Todos sus hombres le siguieron al unísono, santiguándose y repitiendo la oración entre susurros. Los más creyentes dibujaban una cruz en el suelo con la punta de la bota, que a la hora de batirse el acero toda superstición es poca.

«¡Pj! ¡Pj! ¡Pj!» Francia ha llegado. Gonzalo se giró con mucha flema, observando impasible el avance de los franceses.

-Aguardad a mi señal -dijo alzando la espada-.

Pasó de nuevo entre sus hombres y llegó hasta su caballo. El criado le ofreció ayuda para montar, pero la rechazó. Tomó aire Córdoba y espoleó al animal hasta colocarse en un lugar con algo más de visibilidad, donde los árboles no le estorbaran. Pasaban los franceses por el camino en estrecha columna, de cinco en cinco, aquello facilitaba mucho el trabajo de los tiradores, pensó para sí. Una fila, otra, otra más… Le costaba ver con claridad. Calma… Cuando apenas faltaban por pasar las últimas cuatro filas alzó su espada y dio un tajo al viento apuntando a los franceses.

-¡A ellos!

«¡Pum! ¡Pum! ¡Pum! ¡Zap! ¡Zap! ¡Pum!». Una espesa nube de pólvora se levantó entre los árboles donde estaban apostados los tiradores. La columna francesa se detuvo al instante, en el camino los gritos de dolor y confusión se fundieron en una amarga agonía al observar que había varias decenas de hombres caídos, esputando sangre algunos e inmóviles otros. El poco concierto que guardaban lo habían perdido.

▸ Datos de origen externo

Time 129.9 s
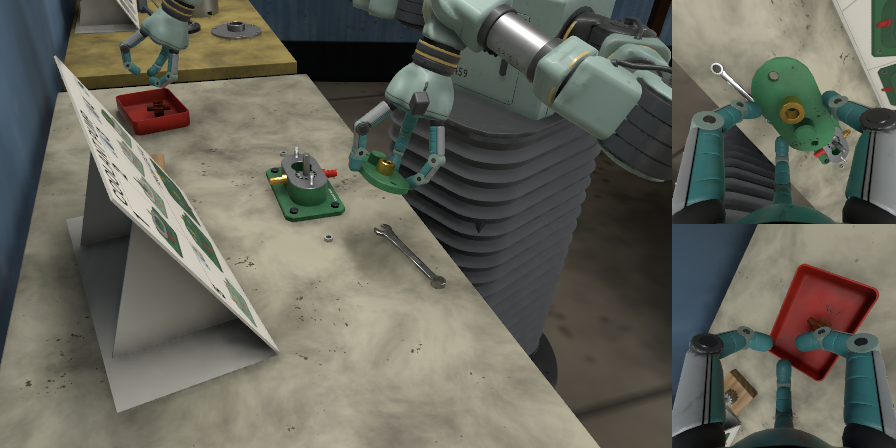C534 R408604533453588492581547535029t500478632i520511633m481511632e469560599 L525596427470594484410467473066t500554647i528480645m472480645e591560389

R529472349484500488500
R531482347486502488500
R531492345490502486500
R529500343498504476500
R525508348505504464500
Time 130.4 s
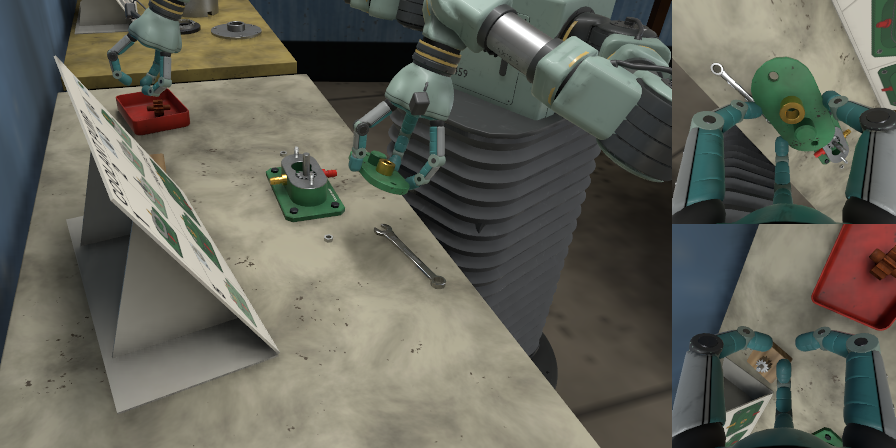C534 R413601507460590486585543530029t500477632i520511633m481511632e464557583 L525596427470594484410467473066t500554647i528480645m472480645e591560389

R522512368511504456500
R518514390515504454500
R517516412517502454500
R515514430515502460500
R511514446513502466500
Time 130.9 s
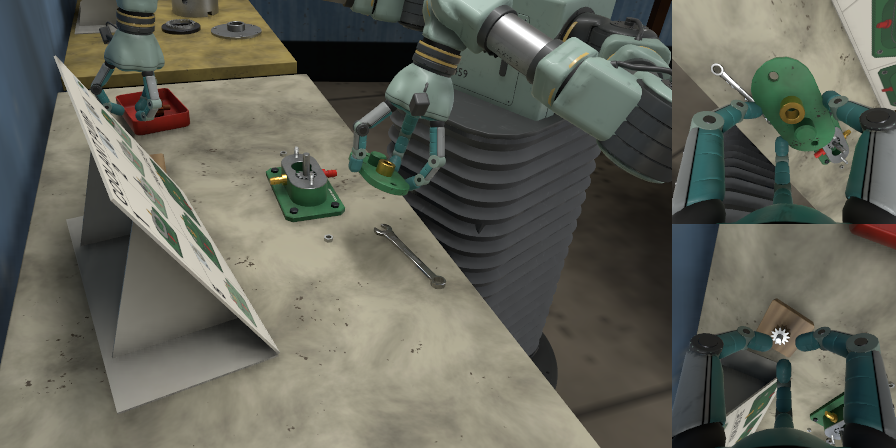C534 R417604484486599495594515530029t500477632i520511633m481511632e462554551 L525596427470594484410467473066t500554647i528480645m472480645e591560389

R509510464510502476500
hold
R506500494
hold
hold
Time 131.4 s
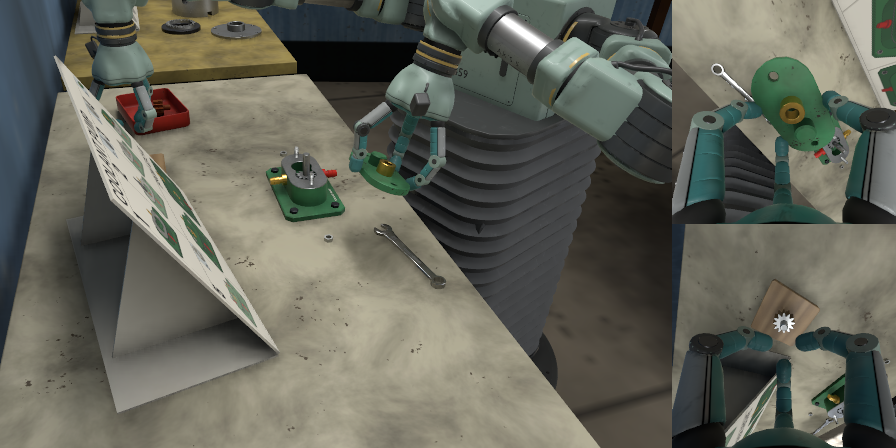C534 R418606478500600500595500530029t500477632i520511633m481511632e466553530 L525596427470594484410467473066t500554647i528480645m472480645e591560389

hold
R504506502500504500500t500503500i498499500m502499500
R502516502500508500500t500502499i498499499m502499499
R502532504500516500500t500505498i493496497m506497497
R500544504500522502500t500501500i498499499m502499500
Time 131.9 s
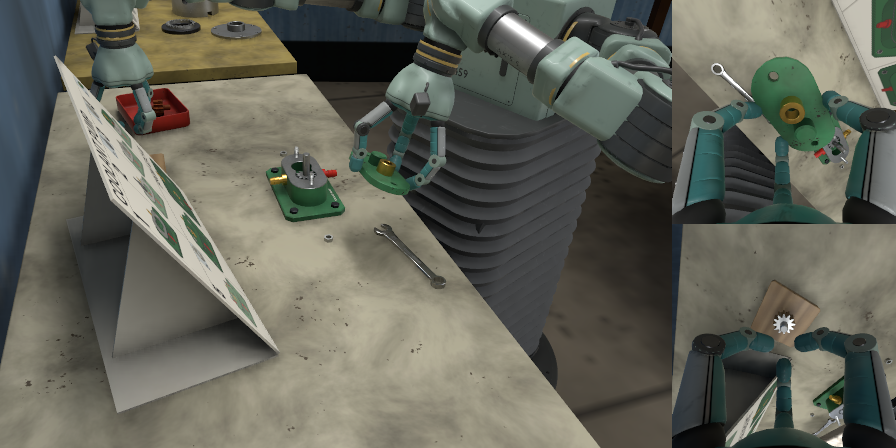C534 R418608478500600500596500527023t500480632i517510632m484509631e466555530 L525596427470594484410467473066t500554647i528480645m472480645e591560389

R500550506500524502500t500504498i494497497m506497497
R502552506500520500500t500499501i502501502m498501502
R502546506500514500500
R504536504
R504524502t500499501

Aprovechando lo confuso de la situación los ballesteros y los arcabuceros españoles recargaron a toda prisa, sin tiempo que perder, apuntaron rápidamente y soltaron otra tremebunda descarga «¡Pum! ¡Pum! ¡Zap! ¡Pum! ¡Zap! ¡Zap! ¡Pum!» Los franceses, que trataban de reorganizarse muy precariamente volvieron a quedar paralizados, acongojados ante la situación. Sabían de donde venían los disparos, pero, ¿cuántos eran? El humo de la pólvora engañaba bien.

-¡Tous retournent à vos positions!

Un jinete de unos cincuenta años cabalgaba entre sus hombres tratando de poner orden. Por las pintas que llevaba (caballo de primera y armadura milanesa con florituras) daba la impresión de que era el noble de turno al mando, pero, ¿quién era? Córdoba lo desconocía, aunque le resultaba familiar, pero en plena noche era difícil vislumbrar su rostro y aún más el blasón de su familia. Tampoco era lo primordial en medio de una refriega, ahora le tocaba a la infantería cumplir su cometido.

-¡Cargad a por ellos!

Por entonces la caballería al mando de Pedro Navarro ya hacía varios minutos que había montado. Ahora marchaba al trote corto en busca de la columna francesa. Rezad porque hayan hecho un buen destrozo les había dicho Pedro Navarro a los suyos. Se estaban aproximando. Los franceses se habían centrado en contener la acometida que salía del bosque dejando al descubierto su flanco izquierdo. Pedro Navarro pudo verlo con claridad.

-Señores, esta es la nuestra ¡Ahora o nunca!

Hincó suavemente las espuelas en su caballo y alargó el trote. Los demás jinetes se fueron abriendo conjugando la formación e inclinaron levemente sus lanzas.

-¡Santiago y a ellos! -gritó con furia Pedro Navarro mientras espoleaba violentamente su montura-.

Sus hombres contestaron a la vez con la misma consigna y se lanzaron al fuego de la batalla cegados por la adrenalina.